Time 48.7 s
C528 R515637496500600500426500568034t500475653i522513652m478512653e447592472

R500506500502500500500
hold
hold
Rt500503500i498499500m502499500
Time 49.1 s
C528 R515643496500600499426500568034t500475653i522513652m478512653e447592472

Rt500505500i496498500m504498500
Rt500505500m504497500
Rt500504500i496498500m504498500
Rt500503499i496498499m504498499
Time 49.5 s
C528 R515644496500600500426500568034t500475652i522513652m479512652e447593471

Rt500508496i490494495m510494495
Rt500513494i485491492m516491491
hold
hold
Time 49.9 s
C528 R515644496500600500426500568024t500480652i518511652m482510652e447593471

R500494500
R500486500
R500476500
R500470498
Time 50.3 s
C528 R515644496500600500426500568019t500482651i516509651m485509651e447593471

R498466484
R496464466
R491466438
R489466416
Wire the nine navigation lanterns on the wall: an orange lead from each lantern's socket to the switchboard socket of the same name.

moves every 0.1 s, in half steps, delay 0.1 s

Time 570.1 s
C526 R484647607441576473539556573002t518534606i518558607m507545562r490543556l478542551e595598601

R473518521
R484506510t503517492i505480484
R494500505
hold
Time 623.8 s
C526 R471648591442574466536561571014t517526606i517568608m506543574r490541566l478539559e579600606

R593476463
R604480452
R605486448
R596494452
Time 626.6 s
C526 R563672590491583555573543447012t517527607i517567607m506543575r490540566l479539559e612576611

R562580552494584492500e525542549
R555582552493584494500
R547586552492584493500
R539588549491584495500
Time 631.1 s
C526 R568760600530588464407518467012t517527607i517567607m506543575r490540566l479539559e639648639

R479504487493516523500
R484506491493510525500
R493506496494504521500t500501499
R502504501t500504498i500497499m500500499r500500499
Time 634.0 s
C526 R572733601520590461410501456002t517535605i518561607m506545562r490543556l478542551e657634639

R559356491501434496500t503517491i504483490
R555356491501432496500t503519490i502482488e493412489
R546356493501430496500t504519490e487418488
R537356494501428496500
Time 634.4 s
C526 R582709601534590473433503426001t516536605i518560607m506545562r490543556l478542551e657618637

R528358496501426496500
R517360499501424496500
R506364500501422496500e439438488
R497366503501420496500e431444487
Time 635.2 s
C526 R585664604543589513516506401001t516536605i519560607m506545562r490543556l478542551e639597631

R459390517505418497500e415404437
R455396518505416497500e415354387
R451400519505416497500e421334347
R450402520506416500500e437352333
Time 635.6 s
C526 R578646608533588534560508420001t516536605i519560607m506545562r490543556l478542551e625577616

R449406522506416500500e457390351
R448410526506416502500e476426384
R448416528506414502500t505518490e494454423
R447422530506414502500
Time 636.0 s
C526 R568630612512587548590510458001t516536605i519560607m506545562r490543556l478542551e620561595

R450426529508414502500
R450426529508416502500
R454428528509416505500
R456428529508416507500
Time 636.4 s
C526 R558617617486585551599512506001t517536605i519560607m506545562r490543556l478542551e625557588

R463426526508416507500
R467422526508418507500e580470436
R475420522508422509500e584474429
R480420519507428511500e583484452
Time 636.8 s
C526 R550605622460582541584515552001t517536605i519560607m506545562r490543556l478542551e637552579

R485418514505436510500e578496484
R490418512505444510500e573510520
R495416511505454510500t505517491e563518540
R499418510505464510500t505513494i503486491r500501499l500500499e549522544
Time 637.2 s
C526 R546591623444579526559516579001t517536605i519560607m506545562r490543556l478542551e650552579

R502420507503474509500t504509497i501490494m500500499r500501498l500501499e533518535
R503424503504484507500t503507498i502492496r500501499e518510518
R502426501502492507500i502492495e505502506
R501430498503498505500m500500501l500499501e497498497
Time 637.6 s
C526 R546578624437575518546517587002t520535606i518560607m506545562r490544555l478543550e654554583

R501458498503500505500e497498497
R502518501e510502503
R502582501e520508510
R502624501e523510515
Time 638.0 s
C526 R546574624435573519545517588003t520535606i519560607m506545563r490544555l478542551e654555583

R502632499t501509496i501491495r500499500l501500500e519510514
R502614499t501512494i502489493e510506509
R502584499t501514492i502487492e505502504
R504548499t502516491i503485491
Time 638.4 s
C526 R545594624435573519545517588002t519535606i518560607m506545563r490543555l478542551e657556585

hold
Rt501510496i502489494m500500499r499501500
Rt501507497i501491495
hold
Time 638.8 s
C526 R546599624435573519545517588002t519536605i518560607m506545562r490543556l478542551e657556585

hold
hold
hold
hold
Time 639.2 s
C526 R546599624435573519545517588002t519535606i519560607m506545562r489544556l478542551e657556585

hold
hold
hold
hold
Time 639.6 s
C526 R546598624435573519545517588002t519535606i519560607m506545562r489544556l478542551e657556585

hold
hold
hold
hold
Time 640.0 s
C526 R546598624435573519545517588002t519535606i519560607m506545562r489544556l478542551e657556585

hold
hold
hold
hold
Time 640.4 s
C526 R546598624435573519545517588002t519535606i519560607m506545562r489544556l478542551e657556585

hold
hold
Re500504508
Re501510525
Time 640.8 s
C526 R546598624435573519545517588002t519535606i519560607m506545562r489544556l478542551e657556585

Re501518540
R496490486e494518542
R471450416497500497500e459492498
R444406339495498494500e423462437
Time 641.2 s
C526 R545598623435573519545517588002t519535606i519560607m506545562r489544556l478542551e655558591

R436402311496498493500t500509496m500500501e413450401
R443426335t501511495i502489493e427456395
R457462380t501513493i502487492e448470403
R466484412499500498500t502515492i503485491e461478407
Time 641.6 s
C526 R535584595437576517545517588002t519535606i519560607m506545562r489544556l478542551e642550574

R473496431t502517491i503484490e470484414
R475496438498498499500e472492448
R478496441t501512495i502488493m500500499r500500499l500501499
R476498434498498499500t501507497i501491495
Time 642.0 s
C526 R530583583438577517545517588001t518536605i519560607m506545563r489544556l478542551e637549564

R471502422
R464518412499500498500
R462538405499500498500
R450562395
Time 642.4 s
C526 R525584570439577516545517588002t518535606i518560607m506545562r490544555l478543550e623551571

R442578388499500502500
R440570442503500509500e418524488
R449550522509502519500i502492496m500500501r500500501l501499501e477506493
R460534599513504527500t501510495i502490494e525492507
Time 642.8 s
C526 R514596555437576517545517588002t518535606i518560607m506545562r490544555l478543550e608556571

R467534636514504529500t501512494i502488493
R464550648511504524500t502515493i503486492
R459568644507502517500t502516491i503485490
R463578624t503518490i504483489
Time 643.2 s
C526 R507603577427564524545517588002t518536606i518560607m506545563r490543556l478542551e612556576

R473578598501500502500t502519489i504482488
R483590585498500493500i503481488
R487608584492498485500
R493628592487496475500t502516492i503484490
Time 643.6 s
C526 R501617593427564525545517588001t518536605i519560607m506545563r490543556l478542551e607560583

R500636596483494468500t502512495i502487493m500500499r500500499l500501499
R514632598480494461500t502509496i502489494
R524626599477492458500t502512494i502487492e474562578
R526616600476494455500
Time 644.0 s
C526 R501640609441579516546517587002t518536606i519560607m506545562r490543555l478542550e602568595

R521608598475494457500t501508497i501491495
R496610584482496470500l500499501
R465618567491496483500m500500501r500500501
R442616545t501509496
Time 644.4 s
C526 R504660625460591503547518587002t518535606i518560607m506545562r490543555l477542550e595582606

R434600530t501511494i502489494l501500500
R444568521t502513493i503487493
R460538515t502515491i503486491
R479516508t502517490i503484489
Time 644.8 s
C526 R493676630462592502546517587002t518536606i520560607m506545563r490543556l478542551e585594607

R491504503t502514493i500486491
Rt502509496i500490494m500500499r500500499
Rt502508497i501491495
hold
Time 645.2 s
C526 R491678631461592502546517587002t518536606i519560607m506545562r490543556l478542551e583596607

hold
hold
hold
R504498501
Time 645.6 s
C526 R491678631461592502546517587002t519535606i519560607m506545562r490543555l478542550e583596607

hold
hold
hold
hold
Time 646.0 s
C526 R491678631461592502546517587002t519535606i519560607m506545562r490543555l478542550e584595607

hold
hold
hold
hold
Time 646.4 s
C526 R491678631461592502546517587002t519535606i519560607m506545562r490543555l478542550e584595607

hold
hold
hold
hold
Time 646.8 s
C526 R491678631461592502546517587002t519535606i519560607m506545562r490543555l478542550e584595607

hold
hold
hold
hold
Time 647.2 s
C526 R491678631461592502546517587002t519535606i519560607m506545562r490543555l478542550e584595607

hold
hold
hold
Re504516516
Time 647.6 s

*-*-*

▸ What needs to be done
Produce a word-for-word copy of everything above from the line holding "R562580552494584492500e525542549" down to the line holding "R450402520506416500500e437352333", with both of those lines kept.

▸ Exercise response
R562580552494584492500e525542549
R555582552493584494500
R547586552492584493500
R539588549491584495500
Time 631.1 s
C526 R568760600530588464407518467012t517527607i517567607m506543575r490540566l479539559e639648639

R479504487493516523500
R484506491493510525500
R493506496494504521500t500501499
R502504501t500504498i500497499m500500499r500500499
Time 634.0 s
C526 R572733601520590461410501456002t517535605i518561607m506545562r490543556l478542551e657634639

R559356491501434496500t503517491i504483490
R555356491501432496500t503519490i502482488e493412489
R546356493501430496500t504519490e487418488
R537356494501428496500
Time 634.4 s
C526 R582709601534590473433503426001t516536605i518560607m506545562r490543556l478542551e657618637

R528358496501426496500
R517360499501424496500
R506364500501422496500e439438488
R497366503501420496500e431444487
Time 635.2 s
C526 R585664604543589513516506401001t516536605i519560607m506545562r490543556l478542551e639597631

R459390517505418497500e415404437
R455396518505416497500e415354387
R451400519505416497500e421334347
R450402520506416500500e437352333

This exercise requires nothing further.